1. The Operational Plan
29. This is undoubtedly a confidential document. However, I am satisfied that it is relevant. I am also satisfied that, subject to some minor redaction, there is at this stage no discemable risk that disclosure of the information contained in it will assist criminals, disclose methodologies or otherwise damage the operations of An Garda Síochána. These events occurred in 1998.

30. Lest there be any current relevance, the information under the headings "Communications" and "Call signs" should be redacted, as should the telephone numbers (but not the names) of members of An Garda Síochána.

31. However, where the names of any of the three Gardaí referred to as X, Y and Z occur those letters may be used instead.

2. The Duty Roster
32. Again, this is a confidential document but it is difficult to see how privilege could attach to the information that particular Gardaí were on duty at a particular time on a particular day 15 years ago. It is relevant for the purpose contended for.

33. Parts of the document are not relevant, as where individuals were detailed to carry out duties not related to this matter. Where what are described as "VIP escorts" of named individuals are mentioned the names of such individuals should be redacted.

34. The names of the Gardaí referred to as X, Y and Z may be redacted and those letters used instead.

3. D/Chief Superintendent Camon's Covering Report to the Director of Public Prosecutions
35. I am not clear why this has been listed as relating to Category (i) since, obviously, it post-dates the event and more properly seems to fall into Category (iv).

36. A report such as this, from officers of An Garda Síochána to the Director of Public Prosecutions, is, in general, undoubtedly confidential although not necessarily privileged. However, I have compared the contents of the report with the list of witness statements already made available and I am satisfied that by reason of that disclosure the great bulk of the report is no longer confidential vis a vis the plaintiff. It is relevant to the action.
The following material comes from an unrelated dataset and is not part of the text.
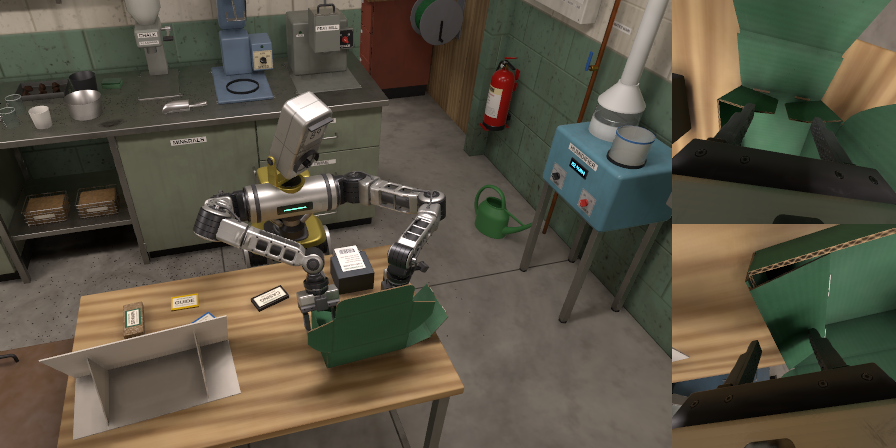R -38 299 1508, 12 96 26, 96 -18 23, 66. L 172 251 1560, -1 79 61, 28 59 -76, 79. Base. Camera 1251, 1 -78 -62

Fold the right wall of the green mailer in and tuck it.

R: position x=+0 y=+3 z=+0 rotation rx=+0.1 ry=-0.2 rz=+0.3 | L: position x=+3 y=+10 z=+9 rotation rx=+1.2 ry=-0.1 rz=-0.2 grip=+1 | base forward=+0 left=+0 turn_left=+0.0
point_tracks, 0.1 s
37. Part of the document consists of the communication of general intelligence to the Director. I consider that there is a public interest in maintaining the confidentiality of that information and that it is not relevant to the plaintiff’s action. I therefore direct the redaction of paragraphs 43, 44, 45, 46 and 47.

38. Where any of the three Gardaí referred to as X, Y and Z are mentioned those letters may be used instead of their names.